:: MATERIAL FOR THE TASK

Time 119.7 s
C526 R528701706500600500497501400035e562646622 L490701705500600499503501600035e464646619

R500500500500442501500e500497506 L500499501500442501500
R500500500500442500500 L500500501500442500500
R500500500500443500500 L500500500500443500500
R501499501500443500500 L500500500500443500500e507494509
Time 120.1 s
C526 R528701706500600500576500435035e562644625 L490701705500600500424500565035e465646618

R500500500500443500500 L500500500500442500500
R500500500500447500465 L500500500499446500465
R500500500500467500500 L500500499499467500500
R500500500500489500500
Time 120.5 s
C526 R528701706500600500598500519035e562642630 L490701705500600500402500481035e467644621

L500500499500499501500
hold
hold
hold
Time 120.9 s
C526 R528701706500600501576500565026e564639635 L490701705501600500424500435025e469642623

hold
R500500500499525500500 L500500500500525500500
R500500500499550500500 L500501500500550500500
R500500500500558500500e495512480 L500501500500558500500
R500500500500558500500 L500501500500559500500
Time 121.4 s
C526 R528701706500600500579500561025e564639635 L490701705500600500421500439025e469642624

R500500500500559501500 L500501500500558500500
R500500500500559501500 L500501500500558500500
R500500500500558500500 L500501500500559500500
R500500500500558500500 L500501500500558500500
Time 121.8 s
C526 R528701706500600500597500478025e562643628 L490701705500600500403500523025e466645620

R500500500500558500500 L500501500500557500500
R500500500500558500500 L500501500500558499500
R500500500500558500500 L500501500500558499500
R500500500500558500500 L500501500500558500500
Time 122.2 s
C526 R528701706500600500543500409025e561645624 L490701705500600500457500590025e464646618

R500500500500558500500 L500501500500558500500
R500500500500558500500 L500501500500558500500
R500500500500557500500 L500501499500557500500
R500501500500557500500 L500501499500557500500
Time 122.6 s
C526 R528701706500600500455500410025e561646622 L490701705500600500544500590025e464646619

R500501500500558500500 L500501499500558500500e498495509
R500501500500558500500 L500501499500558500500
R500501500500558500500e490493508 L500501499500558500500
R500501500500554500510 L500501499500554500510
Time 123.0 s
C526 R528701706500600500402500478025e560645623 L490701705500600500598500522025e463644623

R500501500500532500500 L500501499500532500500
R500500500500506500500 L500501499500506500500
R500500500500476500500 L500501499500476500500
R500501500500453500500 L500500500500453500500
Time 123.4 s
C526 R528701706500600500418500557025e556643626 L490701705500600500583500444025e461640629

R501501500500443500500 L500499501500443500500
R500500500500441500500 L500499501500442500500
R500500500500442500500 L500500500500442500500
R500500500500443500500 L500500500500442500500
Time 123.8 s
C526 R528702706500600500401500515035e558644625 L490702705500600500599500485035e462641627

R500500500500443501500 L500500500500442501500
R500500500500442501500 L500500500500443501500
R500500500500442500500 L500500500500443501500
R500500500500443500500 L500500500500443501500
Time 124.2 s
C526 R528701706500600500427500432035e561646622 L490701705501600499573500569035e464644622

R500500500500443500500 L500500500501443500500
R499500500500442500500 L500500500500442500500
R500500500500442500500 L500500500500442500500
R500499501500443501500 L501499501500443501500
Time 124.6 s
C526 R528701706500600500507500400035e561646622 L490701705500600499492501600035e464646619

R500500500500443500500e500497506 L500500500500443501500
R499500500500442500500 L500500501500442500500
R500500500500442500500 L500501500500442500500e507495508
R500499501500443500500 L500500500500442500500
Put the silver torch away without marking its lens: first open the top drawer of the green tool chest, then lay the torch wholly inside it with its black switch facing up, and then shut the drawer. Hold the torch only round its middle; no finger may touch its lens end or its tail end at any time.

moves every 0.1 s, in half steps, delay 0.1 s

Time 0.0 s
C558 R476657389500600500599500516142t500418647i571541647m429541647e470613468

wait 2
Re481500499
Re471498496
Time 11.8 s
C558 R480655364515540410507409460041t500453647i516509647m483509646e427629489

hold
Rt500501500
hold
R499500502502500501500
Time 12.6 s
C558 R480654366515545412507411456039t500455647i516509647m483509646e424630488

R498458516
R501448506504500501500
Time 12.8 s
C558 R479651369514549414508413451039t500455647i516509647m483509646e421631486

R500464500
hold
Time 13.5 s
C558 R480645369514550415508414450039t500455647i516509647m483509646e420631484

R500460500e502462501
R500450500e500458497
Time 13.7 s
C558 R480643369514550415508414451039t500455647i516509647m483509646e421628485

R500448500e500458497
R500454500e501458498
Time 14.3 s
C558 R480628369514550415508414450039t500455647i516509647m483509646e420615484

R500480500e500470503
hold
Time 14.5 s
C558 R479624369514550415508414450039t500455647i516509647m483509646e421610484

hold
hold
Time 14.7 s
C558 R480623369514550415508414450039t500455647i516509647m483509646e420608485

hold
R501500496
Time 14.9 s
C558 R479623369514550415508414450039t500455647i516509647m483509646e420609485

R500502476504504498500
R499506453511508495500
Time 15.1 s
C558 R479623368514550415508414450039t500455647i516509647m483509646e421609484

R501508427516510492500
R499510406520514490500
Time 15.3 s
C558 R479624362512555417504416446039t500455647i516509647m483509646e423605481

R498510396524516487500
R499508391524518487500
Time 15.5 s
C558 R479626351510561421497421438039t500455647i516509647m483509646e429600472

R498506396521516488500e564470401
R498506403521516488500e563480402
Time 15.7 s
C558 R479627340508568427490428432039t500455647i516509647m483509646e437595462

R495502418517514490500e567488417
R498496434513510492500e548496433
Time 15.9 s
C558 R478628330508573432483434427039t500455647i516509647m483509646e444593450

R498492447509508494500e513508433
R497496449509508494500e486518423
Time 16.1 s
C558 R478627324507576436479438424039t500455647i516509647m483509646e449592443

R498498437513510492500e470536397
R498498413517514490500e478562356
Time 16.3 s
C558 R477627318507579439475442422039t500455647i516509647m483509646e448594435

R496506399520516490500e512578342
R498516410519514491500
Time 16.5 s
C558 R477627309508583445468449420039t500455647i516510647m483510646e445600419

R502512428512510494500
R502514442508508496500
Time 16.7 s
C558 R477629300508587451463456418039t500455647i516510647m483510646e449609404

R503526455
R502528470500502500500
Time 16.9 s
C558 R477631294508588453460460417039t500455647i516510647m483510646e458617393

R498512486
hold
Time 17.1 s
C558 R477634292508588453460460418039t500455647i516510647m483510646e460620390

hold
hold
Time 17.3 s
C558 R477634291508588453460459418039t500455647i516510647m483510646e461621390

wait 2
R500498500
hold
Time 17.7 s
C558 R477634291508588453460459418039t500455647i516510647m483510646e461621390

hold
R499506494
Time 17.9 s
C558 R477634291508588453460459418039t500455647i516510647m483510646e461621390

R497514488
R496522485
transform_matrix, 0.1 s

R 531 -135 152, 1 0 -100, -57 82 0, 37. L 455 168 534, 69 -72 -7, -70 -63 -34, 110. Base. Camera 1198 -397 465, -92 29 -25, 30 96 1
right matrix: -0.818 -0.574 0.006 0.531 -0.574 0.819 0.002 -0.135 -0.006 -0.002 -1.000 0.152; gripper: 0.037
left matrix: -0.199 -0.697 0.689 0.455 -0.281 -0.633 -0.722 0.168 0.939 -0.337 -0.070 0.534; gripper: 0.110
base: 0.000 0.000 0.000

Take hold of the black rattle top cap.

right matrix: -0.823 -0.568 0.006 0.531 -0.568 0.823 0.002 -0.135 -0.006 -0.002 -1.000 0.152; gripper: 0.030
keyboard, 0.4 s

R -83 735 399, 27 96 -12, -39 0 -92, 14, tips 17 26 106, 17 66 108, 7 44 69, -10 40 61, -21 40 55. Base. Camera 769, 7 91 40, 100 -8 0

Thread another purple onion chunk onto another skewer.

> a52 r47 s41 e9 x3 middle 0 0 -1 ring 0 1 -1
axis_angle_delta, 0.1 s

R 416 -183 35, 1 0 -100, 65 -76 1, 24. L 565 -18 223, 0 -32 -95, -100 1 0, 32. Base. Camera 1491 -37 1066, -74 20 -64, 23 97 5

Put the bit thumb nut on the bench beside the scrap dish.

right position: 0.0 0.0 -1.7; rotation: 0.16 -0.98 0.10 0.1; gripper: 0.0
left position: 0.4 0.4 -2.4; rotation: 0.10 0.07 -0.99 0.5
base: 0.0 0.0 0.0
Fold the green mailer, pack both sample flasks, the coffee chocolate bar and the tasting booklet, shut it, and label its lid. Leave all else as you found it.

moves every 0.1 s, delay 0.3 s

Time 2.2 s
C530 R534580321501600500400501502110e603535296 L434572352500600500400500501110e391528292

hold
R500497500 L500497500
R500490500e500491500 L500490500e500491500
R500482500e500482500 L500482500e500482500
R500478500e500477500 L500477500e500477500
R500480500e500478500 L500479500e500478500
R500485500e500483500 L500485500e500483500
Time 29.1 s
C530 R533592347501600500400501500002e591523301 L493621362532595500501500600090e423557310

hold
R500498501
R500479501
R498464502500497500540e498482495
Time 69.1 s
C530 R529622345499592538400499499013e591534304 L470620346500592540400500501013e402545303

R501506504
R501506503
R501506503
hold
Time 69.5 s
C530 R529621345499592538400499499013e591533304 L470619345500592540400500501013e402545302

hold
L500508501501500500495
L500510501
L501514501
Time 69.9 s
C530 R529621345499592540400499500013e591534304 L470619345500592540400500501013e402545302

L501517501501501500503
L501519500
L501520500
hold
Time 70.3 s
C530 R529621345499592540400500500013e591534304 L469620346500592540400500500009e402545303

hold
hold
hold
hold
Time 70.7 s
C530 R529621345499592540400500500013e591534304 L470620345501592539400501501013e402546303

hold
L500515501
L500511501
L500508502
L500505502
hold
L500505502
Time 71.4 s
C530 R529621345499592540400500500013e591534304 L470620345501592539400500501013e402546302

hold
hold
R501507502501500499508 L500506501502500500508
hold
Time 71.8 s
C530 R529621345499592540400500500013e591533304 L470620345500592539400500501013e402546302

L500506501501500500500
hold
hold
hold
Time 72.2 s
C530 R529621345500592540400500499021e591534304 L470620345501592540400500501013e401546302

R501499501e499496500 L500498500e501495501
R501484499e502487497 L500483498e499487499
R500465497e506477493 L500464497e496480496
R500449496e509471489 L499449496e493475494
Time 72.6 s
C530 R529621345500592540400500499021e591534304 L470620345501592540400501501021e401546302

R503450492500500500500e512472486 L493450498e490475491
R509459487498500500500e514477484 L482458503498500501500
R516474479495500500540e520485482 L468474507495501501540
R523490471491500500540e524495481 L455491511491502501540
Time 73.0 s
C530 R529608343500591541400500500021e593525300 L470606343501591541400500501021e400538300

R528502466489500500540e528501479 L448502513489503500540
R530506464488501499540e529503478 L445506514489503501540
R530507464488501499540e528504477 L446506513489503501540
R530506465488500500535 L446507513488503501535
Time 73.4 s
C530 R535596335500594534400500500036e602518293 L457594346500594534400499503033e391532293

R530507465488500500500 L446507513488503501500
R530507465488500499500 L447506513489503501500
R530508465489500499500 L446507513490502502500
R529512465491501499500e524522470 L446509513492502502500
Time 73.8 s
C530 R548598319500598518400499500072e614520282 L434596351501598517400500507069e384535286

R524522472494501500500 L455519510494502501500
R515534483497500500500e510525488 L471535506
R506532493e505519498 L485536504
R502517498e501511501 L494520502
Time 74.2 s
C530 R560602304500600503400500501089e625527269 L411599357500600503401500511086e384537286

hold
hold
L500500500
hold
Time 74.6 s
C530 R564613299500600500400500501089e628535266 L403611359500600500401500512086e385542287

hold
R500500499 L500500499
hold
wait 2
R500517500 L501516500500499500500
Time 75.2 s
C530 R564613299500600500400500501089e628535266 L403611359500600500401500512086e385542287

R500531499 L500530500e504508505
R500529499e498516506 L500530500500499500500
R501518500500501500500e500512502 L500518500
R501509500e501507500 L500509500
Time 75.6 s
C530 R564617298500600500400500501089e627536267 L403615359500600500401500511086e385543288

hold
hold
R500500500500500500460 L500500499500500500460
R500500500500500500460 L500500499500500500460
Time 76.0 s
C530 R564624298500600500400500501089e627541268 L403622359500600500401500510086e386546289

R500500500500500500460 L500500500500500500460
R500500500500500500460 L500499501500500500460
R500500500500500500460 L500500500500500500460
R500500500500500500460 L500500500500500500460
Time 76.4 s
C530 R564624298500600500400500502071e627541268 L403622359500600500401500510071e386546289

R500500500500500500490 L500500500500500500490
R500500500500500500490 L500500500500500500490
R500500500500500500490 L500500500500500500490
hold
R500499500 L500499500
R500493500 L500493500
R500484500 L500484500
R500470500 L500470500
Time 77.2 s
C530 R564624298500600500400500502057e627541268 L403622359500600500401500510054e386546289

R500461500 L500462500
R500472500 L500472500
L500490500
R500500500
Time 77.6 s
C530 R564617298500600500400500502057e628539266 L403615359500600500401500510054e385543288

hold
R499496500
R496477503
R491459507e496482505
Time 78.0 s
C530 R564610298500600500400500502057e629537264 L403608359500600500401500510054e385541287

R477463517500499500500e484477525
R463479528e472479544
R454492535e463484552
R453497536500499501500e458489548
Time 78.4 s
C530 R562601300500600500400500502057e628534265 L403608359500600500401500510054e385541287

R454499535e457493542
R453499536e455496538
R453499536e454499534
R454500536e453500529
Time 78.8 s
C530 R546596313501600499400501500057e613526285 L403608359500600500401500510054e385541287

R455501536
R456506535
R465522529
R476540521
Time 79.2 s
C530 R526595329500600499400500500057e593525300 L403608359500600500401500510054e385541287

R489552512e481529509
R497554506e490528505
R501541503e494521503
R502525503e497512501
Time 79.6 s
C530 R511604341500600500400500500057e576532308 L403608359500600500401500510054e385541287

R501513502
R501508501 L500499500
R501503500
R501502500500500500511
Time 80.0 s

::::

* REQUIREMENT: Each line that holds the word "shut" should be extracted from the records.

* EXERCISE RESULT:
Put the silver torch away without marking its lens: first open the top drawer of the green tool chest, then lay the torch wholly inside it with its black switch facing up, and then shut the drawer. Hold the torch only round its middle; no finger may touch its lens end or its tail end at any time.
Fold the green mailer, pack both sample flasks, the coffee chocolate bar and the tasting booklet, shut it, and label its lid. Leave all else as you found it.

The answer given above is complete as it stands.